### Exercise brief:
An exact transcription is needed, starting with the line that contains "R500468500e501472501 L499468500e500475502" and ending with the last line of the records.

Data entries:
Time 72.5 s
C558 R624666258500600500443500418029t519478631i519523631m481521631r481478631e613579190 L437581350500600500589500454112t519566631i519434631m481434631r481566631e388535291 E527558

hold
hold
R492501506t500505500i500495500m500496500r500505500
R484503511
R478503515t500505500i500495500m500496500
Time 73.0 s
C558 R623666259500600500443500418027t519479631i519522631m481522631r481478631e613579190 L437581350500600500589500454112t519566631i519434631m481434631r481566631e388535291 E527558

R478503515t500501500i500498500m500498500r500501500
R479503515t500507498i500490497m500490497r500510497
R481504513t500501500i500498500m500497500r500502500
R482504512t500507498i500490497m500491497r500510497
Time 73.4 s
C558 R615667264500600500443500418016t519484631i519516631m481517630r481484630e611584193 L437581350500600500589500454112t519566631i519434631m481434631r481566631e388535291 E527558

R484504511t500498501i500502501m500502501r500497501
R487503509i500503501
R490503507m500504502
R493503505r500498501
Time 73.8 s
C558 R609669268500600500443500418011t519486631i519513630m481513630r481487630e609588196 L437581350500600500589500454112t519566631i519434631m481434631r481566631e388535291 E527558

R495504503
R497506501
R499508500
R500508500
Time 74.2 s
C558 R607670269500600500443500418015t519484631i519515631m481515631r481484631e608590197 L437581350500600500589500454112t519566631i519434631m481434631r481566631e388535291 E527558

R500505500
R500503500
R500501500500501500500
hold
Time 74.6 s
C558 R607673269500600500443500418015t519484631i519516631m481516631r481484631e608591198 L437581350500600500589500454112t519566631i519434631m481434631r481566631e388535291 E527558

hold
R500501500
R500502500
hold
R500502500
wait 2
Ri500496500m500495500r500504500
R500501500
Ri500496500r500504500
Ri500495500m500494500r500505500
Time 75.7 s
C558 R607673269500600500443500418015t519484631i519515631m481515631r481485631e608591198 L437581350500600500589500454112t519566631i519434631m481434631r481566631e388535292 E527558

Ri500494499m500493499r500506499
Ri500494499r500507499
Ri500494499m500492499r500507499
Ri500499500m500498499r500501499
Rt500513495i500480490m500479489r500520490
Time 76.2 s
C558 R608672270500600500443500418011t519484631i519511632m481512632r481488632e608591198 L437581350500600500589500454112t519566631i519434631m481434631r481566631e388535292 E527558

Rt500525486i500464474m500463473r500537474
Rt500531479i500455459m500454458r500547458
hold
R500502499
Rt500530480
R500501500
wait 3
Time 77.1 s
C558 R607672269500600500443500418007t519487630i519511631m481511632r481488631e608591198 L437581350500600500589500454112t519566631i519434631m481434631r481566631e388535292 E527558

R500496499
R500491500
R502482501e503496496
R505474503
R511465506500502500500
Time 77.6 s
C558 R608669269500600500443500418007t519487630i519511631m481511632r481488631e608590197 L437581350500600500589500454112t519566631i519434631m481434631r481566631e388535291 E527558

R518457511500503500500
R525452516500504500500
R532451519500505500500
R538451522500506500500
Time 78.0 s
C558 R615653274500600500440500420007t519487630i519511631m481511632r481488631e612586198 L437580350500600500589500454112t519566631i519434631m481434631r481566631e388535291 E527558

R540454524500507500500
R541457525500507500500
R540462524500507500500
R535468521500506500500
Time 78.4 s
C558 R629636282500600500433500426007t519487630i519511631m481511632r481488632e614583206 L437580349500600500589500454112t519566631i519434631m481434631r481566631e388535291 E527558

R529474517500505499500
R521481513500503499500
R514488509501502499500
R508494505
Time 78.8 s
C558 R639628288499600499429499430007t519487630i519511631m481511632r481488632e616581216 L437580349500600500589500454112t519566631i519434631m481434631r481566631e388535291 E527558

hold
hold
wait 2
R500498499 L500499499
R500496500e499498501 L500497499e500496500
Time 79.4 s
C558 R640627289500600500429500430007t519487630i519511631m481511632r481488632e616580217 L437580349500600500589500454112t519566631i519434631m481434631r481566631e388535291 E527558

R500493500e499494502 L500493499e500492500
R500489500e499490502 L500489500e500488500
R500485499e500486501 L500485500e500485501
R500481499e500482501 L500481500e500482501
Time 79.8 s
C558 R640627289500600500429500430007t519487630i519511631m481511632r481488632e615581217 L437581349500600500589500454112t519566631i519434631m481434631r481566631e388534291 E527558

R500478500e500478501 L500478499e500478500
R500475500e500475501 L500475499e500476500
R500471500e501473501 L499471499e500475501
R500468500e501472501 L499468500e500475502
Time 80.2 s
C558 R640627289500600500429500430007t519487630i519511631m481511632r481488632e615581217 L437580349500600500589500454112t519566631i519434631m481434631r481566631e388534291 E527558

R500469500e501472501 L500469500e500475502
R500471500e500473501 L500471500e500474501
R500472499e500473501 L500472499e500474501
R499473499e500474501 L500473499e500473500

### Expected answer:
R500468500e501472501 L499468500e500475502
Time 80.2 s
C558 R640627289500600500429500430007t519487630i519511631m481511632r481488632e615581217 L437580349500600500589500454112t519566631i519434631m481434631r481566631e388534291 E527558

R500469500e501472501 L500469500e500475502
R500471500e500473501 L500471500e500474501
R500472499e500473501 L500472499e500474501
R499473499e500474501 L500473499e500473500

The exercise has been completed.